The Norwegian traumatic grief inventory-self report plus (TGI-SR+): a psychometric evaluation in traumatically bereaved people.
Lonneke I M LenferinkIren JohnsenPål KristensenNataskja-Elena Kersting LieJosefin SveenPublished in: European journal of psychotraumatology (2024)
Background: Prolonged grief disorder (PGD) has been added to the ICD-11 and DSM-5-TR. The Traumatic Grief Inventory-Self Report Plus (TGI-SR+) assesses self-rated PGD intensity as defined in ICD-11 and DSM-5-TR. The TGI-SR + is available in multiple languages, but has not been validated yet in Norwegian. Objective: The aim of this study was to evaluate the psychometric properties of the Norwegian TGI-SR + . Method: Bereaved adults ( N = 307) whose child or sibling died ≥6 months ago due to a sudden or violent loss completed the TGI-SR + and measures for posttraumatic stress, depression, and precursor PGD symptoms. We examined the factor structure and internal consistency of the ICD-11 and DSM-5-TR PGD items. Convergent validity and known-groups validity was evaluated. Probable PGD cases, pair-wise agreement between diagnostic scoring rules for both PGD criteria-sets, and cut-off scores were calculated. Results: The 1-factor model for ICD-11 and DSM-5-TR PGD showed the best fit and demonstrated good internal consistency. Convergent validity was supported by strong associations between summed ICD-11 and DSM-5-TR PGD scores and summed posttraumatic stress, depression, and precursor prolonged grief scores. Known-groups validity was supported by PGD intensity being related to educational level and time since loss.
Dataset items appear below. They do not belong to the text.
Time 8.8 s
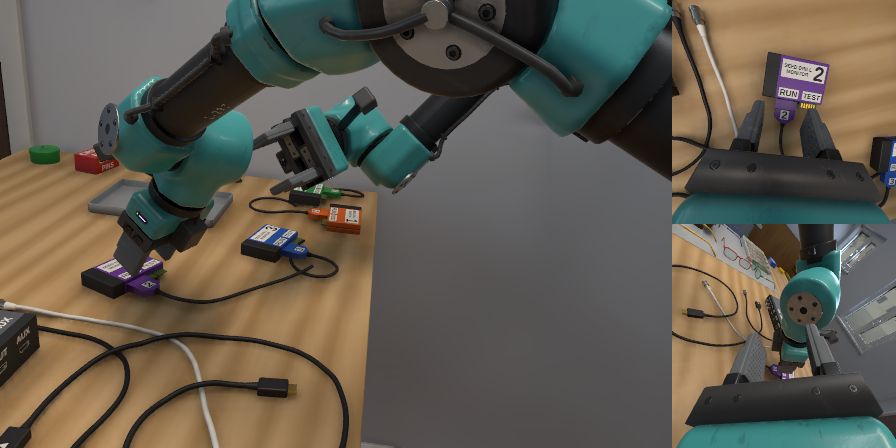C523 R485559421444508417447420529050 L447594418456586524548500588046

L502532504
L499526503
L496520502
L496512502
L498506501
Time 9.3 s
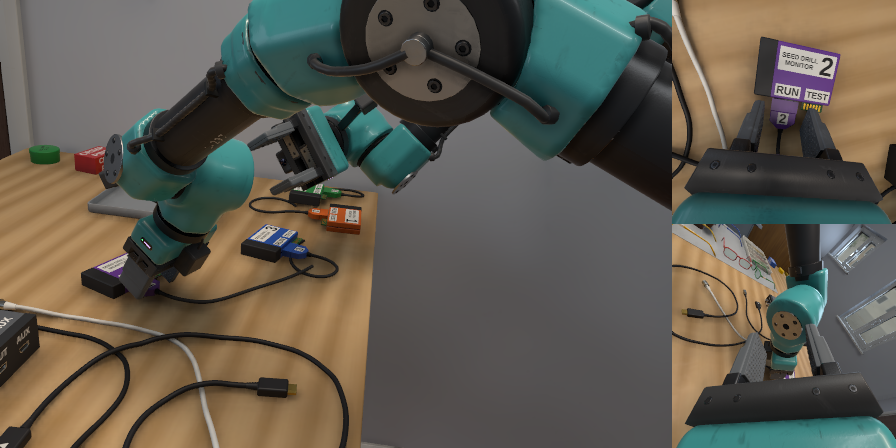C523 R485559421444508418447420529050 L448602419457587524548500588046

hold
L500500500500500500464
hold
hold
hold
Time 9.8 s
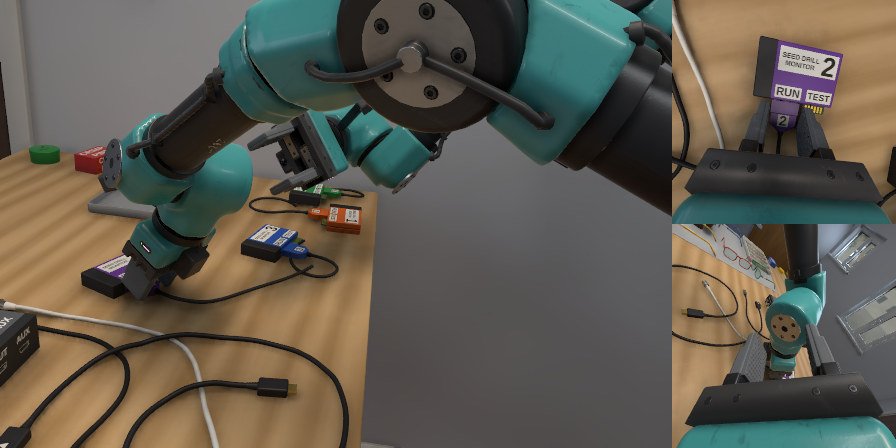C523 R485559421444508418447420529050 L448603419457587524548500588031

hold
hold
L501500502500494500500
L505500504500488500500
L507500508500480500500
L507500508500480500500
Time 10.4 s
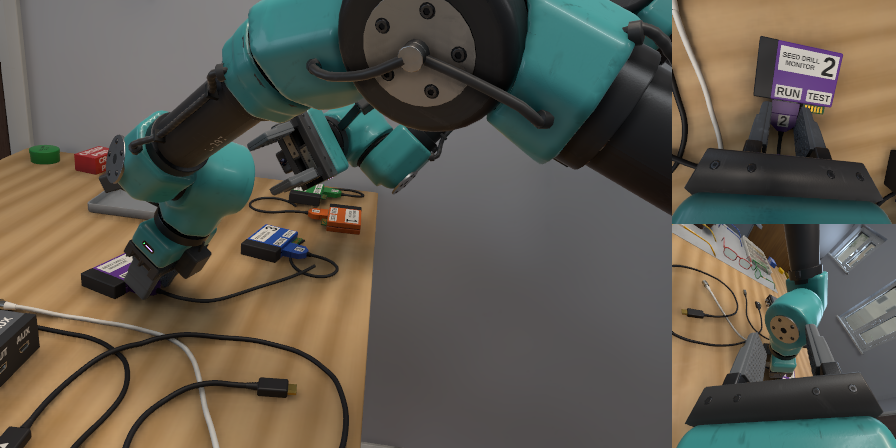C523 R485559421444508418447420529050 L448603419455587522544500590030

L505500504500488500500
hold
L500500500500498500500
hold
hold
The perfect pair-wise agreement was reached using the ICD-11 and DSM-5-TR PGD diagnostic scoring rules. The optimal cut-off score for detecting probable PGD cases, when summing all TGI-SR + items, was ≥73. Conclusions: The Norwegian TGI-SR + seems a valid and reliable instrument to assess ICD-11 and DSM-5-TR PGD intensity after losing a child or sibling under traumatic circumstances.